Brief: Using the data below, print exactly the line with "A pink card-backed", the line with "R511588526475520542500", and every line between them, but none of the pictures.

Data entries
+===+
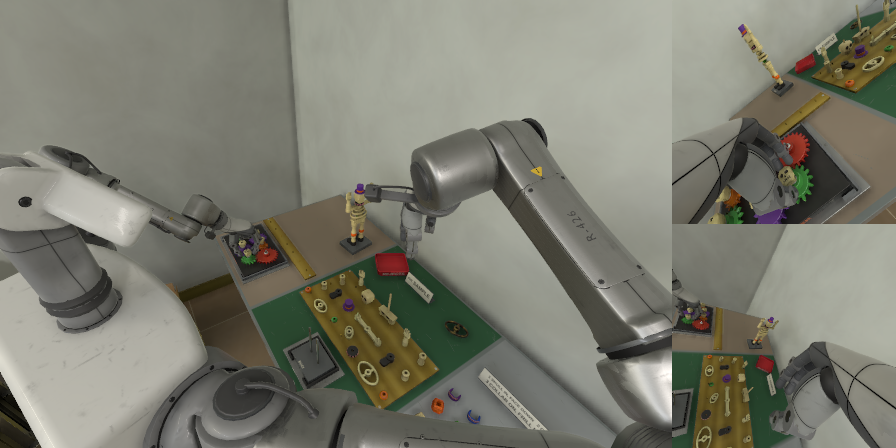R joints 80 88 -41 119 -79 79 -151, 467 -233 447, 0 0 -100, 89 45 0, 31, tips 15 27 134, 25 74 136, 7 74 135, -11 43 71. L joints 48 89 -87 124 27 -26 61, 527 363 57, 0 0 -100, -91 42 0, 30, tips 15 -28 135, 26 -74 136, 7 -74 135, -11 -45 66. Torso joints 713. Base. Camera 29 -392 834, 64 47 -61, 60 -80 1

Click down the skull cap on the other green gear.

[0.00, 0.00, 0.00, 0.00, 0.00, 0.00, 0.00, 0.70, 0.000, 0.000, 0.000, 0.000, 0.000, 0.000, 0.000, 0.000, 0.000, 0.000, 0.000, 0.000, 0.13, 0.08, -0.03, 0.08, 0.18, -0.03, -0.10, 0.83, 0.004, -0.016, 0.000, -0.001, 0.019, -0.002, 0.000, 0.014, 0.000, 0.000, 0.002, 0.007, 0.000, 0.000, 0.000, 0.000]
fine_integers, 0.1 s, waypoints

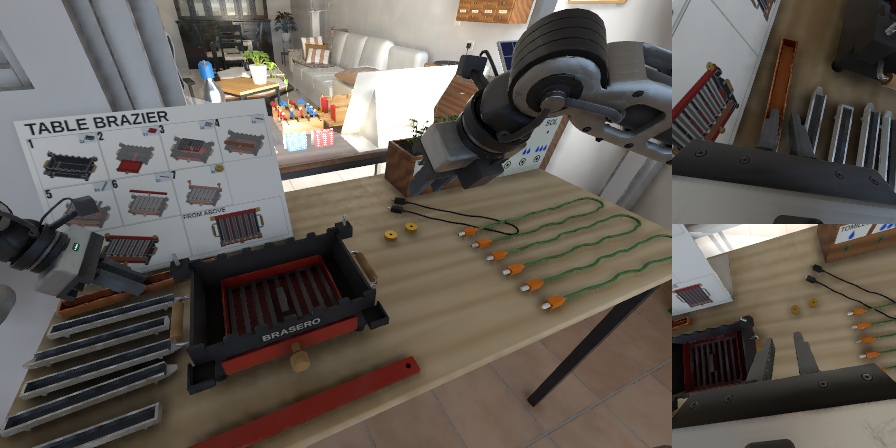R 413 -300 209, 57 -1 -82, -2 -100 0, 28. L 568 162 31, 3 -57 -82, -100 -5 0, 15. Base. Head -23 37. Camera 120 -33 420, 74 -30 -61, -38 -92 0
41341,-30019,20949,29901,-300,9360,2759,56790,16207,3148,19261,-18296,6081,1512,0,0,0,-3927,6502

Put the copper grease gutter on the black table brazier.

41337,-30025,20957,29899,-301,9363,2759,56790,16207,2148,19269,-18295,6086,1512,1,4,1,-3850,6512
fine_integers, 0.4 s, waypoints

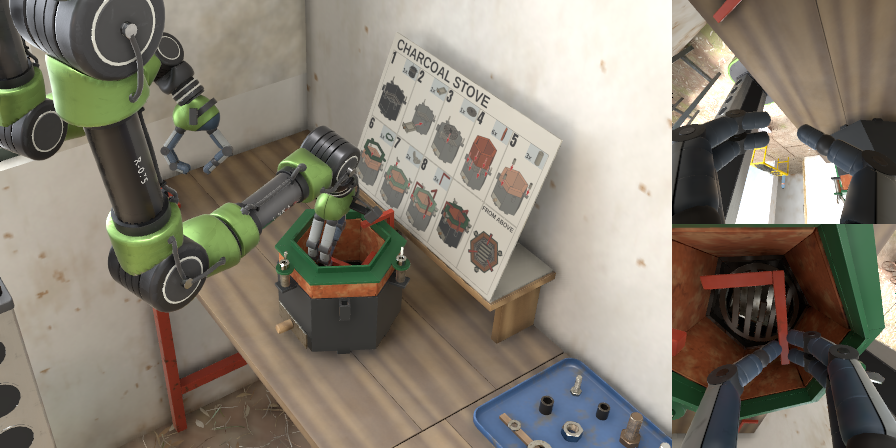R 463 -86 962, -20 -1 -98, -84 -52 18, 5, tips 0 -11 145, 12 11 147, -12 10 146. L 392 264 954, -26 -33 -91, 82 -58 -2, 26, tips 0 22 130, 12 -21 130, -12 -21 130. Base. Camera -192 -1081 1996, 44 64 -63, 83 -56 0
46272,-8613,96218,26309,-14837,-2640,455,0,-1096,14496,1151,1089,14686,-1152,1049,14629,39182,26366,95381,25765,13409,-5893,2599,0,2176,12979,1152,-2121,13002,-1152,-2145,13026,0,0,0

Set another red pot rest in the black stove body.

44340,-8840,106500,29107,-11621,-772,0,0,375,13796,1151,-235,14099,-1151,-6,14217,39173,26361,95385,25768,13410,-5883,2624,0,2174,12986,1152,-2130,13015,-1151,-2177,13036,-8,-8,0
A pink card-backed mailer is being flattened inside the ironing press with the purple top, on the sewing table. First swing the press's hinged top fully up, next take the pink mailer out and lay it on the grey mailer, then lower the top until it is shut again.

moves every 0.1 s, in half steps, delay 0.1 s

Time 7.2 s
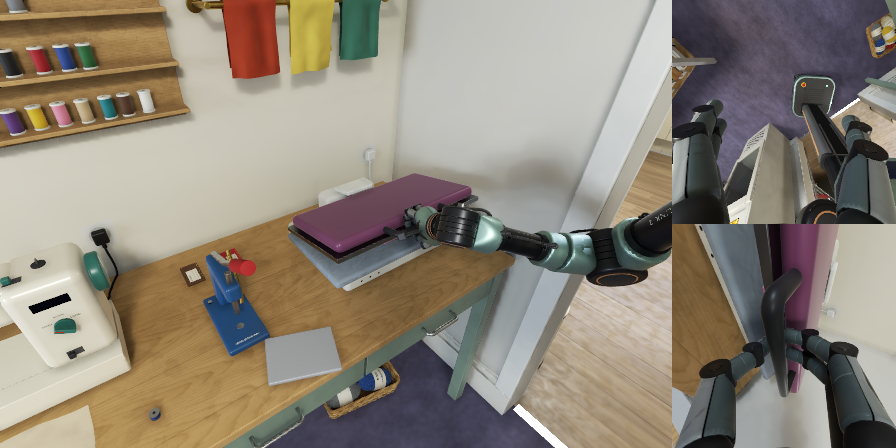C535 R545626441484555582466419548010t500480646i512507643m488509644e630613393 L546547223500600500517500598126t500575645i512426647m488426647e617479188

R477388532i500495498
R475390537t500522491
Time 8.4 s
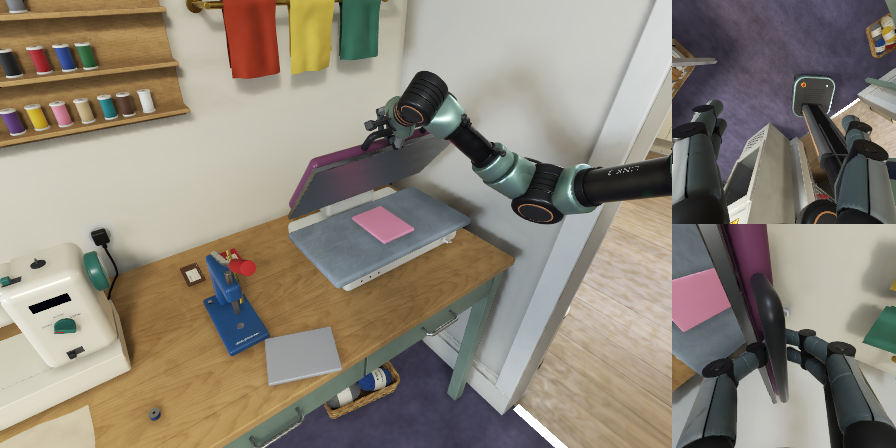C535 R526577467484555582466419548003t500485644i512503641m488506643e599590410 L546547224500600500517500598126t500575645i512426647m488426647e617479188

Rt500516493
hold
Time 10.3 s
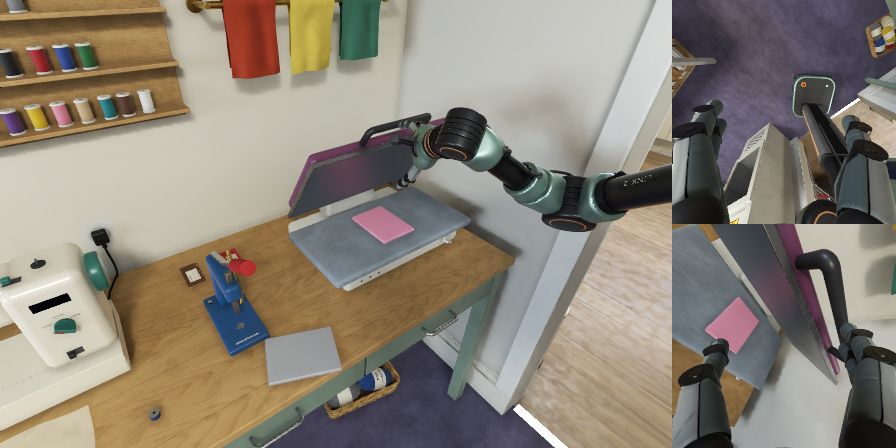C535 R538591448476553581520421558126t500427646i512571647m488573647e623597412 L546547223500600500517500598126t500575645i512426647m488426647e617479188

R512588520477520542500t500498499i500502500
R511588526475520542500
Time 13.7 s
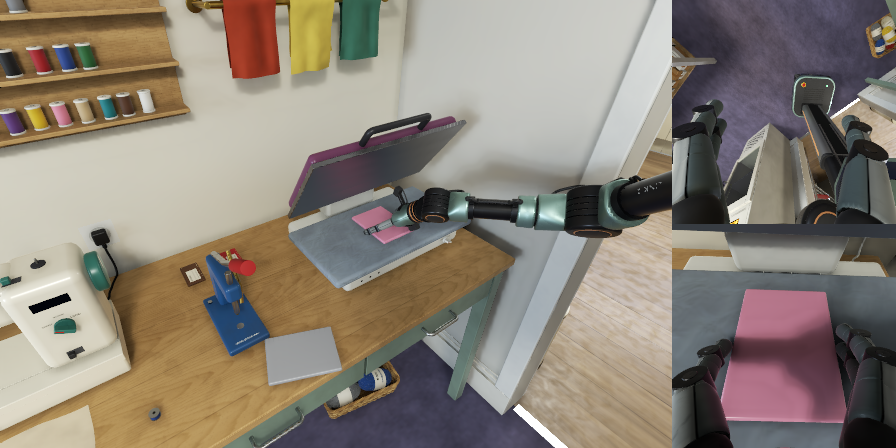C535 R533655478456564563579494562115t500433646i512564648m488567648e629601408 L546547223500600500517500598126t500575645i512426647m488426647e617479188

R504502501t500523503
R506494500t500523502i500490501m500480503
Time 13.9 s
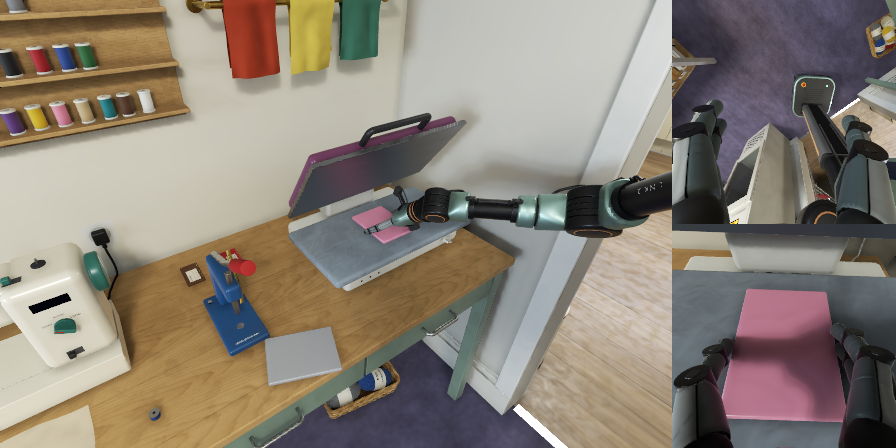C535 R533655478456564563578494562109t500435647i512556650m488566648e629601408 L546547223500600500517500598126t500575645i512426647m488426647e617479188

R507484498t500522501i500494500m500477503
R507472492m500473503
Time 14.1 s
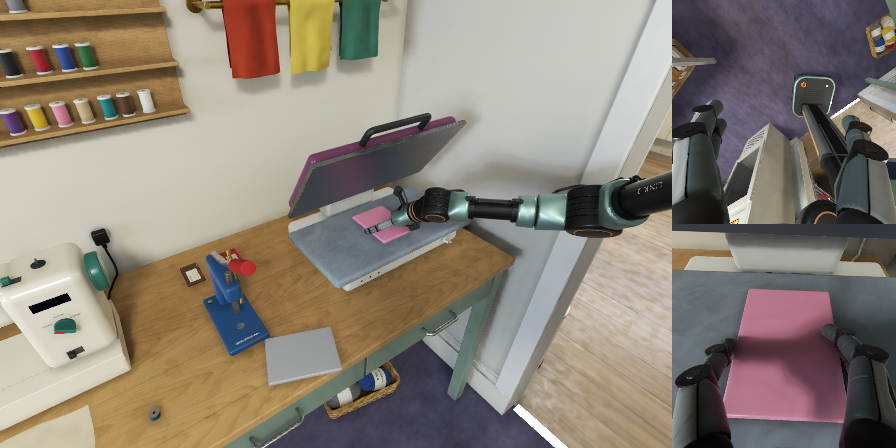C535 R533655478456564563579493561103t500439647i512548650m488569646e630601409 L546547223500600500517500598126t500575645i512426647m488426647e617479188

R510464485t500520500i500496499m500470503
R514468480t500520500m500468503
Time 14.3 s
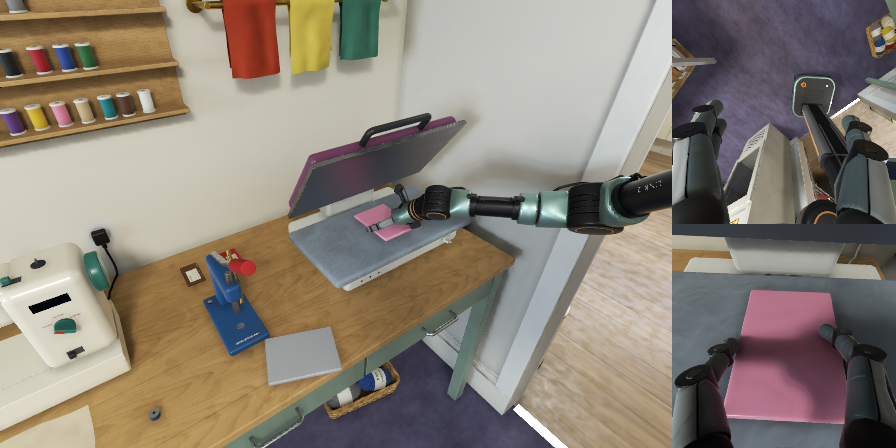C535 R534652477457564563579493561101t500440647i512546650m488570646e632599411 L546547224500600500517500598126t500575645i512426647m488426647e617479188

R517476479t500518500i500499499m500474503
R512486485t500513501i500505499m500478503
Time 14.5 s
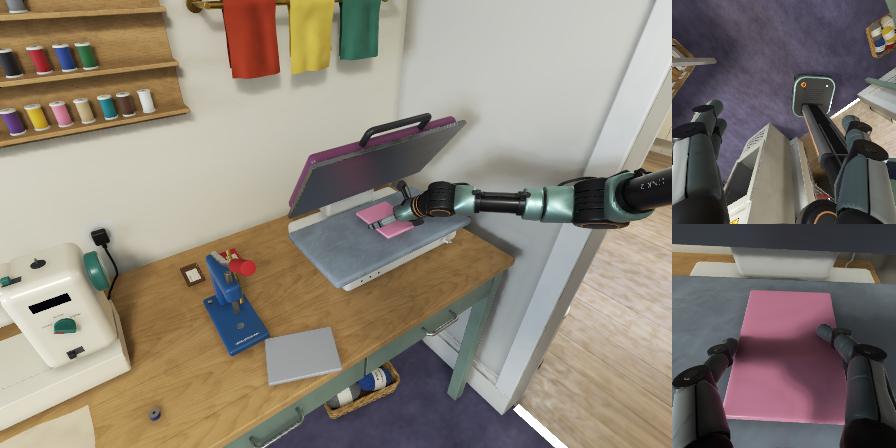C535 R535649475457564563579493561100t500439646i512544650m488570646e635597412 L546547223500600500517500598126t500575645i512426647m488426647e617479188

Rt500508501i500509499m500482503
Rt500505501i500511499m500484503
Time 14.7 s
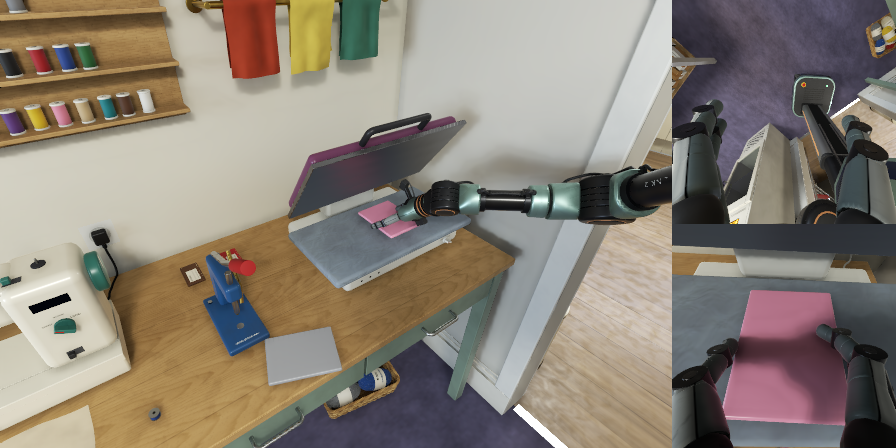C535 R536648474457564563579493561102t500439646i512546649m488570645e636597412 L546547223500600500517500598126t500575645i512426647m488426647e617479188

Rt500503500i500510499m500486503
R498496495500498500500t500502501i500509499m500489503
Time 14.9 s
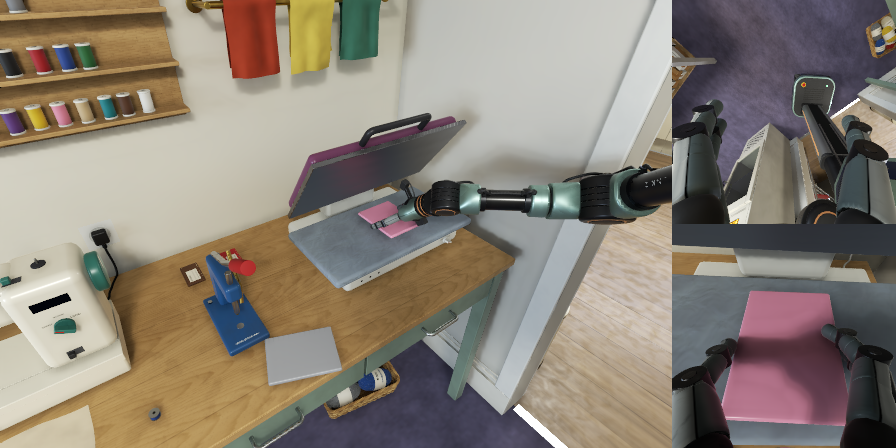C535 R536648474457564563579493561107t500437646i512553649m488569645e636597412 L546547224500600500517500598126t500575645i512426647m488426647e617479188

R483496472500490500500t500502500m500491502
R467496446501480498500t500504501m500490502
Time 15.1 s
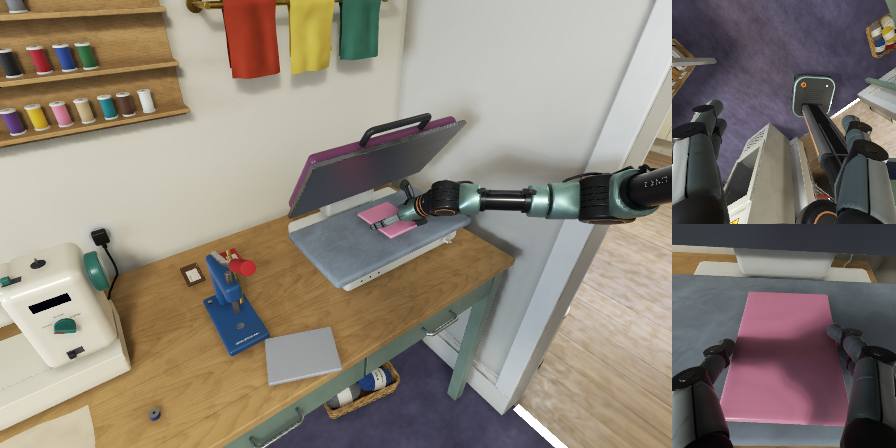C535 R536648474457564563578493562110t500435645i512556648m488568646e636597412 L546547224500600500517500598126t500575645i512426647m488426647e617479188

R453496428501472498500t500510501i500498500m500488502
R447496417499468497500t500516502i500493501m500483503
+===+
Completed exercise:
A pink card-backed mailer is being flattened inside the ironing press with the purple top, on the sewing table. First swing the press's hinged top fully up, next take the pink mailer out and lay it on the grey mailer, then lower the top until it is shut again.

moves every 0.1 s, in half steps, delay 0.1 s

Time 7.2 s
C535 R545626441484555582466419548010t500480646i512507643m488509644e630613393 L546547223500600500517500598126t500575645i512426647m488426647e617479188

R477388532i500495498
R475390537t500522491
Time 8.4 s
C535 R526577467484555582466419548003t500485644i512503641m488506643e599590410 L546547224500600500517500598126t500575645i512426647m488426647e617479188

Rt500516493
hold
Time 10.3 s
C535 R538591448476553581520421558126t500427646i512571647m488573647e623597412 L546547223500600500517500598126t500575645i512426647m488426647e617479188

R512588520477520542500t500498499i500502500
R511588526475520542500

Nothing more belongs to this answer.